Cette assemblée générale était la première depuis la nomination d’Ivan Espinosa à la tête de Nissan Motor en avril, en remplacement de Makoto Uchida. Cadre de longue date chez Nissan, Espinosa hérite d’une situation financière préoccupante : le titre a perdu environ 36% de sa valeur sur un an, les dividendes ont été suspendus et le groupe a essuyé une perte nette de 4,5 milliards de dollars lors du dernier exercice. Nissan prévoit par ailleurs une perte de 200 milliards de yens (1,38 milliard de dollars) au premier trimestre, sans avancer pour l’heure de prévisions annuelles.
Dans une tentative de redressement, Espinosa a dévoilé un plan drastique de réduction des coûts, prévoyant la fermeture de sept usines et la suppression de 20 000 postes, soit environ 15% des effectifs. Une orientation qui a suscité la colère de certains actionnaires. L’un d’eux a accusé le conseil d’administration de "faire porter la responsabilité sur les salariés de terrain" tout en conservant ses fonctions. D'autres ont critiqué la suppression du dividende, appelant à une réforme du conseil sous peine de voir s’éroder la confiance des investisseurs et des employés.
Plusieurs résolutions, dont certaines émanant d’actionnaires activistes, ont été rejetées lors du vote, bien que les résultats détaillés ne soient pas encore connus. Parmi les propositions refusées figure celle de Strategic Capital, un actionnaire basé à Tokyo, qui demandait à Nissan d’agir sur le cas de sa filiale cotée Nissan Shatai. Cette dernière, détenue à 50% par Nissan, assemble des véhicules pour le groupe. Strategic Capital, qui possède 3,5% de Nissan Shatai et une part minoritaire dans Nissan, plaidait pour une modification des statuts obligeant le constructeur à évaluer chaque année ses relations avec ses filiales cotées et à rendre compte des mesures envisagées.
Le conseil d’administration de Nissan s’est opposé à cette proposition, arguant qu’une telle modification compromettrait sa capacité d’adaptation. Cette position intervient alors que la Bourse de Tokyo et les régulateurs exercent une pression croissante sur les entreprises nippones pour mettre fin aux structures dites de "cotations parent-enfant", jugées préjudiciables aux actionnaires minoritaires et à la gouvernance.

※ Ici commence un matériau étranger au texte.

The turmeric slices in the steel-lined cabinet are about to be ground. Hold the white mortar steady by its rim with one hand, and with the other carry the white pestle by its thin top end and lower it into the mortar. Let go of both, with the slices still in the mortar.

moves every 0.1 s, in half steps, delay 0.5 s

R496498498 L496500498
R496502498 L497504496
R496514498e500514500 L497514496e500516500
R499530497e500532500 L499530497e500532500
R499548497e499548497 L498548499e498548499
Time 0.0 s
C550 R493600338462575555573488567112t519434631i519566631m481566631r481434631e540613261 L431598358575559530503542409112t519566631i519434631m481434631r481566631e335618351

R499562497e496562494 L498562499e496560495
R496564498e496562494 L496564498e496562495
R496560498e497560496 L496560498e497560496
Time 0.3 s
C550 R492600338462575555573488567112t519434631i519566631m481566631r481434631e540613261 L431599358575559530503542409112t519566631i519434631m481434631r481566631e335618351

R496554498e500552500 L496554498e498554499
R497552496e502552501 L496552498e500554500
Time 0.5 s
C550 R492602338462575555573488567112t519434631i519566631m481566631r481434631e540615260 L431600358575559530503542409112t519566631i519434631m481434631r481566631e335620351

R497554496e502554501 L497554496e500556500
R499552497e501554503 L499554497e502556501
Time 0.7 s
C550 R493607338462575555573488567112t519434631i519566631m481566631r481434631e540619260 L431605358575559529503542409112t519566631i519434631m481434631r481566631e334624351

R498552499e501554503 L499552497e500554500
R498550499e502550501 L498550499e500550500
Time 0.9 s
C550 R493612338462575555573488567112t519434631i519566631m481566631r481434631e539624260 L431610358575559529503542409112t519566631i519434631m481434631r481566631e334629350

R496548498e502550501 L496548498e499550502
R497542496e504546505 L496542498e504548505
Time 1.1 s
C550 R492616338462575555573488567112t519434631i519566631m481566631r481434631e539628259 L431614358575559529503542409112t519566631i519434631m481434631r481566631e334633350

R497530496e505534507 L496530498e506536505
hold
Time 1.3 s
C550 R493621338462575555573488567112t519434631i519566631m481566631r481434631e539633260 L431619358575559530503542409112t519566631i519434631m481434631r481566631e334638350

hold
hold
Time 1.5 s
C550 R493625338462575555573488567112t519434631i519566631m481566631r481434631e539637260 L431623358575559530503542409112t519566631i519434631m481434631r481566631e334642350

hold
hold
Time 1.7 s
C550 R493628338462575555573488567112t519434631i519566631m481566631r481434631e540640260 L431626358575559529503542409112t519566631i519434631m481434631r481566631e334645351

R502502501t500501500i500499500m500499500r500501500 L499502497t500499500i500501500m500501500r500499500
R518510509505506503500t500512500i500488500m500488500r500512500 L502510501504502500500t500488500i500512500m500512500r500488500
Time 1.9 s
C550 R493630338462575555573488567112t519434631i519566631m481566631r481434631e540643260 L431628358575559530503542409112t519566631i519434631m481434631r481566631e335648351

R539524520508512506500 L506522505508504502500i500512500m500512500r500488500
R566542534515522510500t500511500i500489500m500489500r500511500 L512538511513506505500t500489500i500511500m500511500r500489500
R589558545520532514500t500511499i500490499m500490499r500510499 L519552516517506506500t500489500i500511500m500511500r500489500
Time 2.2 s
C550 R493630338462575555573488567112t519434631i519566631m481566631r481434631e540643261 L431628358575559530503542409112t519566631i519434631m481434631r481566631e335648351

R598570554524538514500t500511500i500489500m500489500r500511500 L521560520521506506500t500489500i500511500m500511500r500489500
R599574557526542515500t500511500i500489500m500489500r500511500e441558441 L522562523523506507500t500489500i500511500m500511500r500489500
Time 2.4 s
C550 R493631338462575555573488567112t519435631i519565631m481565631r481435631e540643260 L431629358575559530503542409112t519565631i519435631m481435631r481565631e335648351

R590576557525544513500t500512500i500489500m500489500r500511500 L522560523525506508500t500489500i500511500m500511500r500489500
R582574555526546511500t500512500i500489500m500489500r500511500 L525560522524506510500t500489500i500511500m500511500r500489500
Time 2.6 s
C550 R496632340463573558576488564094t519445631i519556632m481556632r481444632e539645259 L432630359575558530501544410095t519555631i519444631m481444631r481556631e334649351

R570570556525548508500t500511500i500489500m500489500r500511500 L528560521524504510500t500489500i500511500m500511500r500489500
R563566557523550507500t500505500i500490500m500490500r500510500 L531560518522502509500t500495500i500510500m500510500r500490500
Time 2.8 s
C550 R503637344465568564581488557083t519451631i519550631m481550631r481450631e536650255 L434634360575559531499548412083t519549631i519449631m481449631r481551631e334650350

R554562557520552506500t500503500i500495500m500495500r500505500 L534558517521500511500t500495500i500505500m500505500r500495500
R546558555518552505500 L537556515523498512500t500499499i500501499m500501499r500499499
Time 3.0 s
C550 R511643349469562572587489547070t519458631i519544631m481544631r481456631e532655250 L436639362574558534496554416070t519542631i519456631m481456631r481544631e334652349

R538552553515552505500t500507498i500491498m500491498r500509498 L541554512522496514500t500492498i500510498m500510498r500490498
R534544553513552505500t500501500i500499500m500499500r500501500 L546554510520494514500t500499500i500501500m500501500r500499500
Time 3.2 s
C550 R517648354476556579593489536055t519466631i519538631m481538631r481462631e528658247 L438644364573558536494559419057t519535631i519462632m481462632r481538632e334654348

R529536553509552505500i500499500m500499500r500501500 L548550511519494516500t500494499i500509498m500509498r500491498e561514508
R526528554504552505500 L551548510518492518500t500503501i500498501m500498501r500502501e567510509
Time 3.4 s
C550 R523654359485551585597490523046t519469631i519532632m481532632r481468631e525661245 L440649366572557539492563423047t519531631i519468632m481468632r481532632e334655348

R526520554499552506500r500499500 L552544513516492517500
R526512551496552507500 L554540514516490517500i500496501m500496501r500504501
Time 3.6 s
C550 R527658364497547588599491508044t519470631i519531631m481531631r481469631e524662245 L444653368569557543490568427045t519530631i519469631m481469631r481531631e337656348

Le cas de Nissan s’inscrit dans un contexte plus large de réformes au sein de l’industrie japonaise. Toyota a récemment annoncé une opération complexe de 33 milliards de dollars pour racheter entièrement sa filiale cotée Toyota Industries. "Toyota a agi parce qu’elle a senti la pression des actionnaires et qu’elle a estimé nécessaire de changer", a déclaré Tsuyoshi Maruki, directeur général de Strategic Capital, dans un entretien accordé la veille. Il espère que Nissan adoptera une posture similaire.